British Triathlon rules meant that a podium in both races would guarantee Potter a place on the start list, a place she has been laser-focussed on ever since joining the Brownlees and co at their training base in Leeds in 2017 on a mission to fulfil her potential at the highest level. At first a swimmer, then a runner, the biking was the final piece of the puzzle to click into place, and learning the craft from some of the best in the business has clearly paid off.
“I think just with having the memories of Rio and not being well and people had come out to see me and I was disappointed and so I think, I just want a different Olympic experience this time. I mean, eventually it was the reason I decided to lead athletics, so I don’t want that to be the case with triathlon.”

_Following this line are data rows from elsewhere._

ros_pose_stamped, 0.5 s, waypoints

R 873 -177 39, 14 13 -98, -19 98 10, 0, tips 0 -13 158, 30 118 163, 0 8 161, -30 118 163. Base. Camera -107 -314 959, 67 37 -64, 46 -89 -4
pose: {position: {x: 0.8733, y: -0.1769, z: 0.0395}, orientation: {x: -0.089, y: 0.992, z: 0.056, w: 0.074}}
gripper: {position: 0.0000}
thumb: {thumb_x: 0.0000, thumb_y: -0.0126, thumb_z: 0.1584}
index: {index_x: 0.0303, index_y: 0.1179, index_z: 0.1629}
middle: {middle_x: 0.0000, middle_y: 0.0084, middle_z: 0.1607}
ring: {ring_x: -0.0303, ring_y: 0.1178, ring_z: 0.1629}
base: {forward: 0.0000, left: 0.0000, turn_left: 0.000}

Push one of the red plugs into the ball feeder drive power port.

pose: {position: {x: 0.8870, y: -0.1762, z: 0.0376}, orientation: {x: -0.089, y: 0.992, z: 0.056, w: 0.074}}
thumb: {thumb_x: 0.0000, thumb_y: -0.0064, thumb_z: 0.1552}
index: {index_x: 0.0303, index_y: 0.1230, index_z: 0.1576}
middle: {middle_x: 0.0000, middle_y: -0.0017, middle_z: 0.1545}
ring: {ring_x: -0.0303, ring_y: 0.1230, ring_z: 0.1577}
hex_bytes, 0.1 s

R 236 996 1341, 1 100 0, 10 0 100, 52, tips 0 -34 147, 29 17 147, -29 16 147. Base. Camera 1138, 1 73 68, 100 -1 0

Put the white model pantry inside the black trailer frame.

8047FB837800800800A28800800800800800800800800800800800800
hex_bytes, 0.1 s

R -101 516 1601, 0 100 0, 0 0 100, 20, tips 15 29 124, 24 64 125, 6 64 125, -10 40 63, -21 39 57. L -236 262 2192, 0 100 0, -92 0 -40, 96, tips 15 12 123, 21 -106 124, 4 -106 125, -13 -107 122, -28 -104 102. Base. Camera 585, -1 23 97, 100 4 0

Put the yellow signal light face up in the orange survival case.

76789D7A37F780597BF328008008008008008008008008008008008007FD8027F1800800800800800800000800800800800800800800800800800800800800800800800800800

By her own admission, Potter’s running speed off the bike was something that hadn’t been consistent in previous seasons. In Pontevedra, she’d had to work hard on the first lap to bridge to the leaders and then faced one of the best runners in the business in a 10km shootout for the title. Step one was to have a good T2. It gave her the edge she needed.
“I knew when we were running into T2 that Cassandre was on the wrong side, and I was a bit confused by that. I was like, ‘I need to cut across you because my bike is on the right hand side and yours is on the left’, So I was like, maybe she’s a bit confused about where she’s going here. And then I had a very quick transition I knew that she wasn’t there.”
It transpired that it was Beaugrand who was struggling to find her rhythm through cramp on that first lap and it afforded Potter a window she knew she could capitalise on.
I was getting information that she was a couple seconds behind. I think she’d made contact by the end of the hill, but then on the downhill, I knew that’s where I was going to be better at running. So I made sure we ran that quite hard.”
“I did a lot of cross country when I was younger. Running cross country and especially hilly cross country that have tight bends and then in the Spanish streets it was on kind of sort of cobbled ground and it was lots of kind of sharp right handers and as you’re running quite uphill in a narrow, kind of through narrow streets as well. I like that sort of running and I guess somewhere like Paris and maybe Hamburg is more sort of flat and you can get into a rhythm and I think that’s what Cass is really good at.”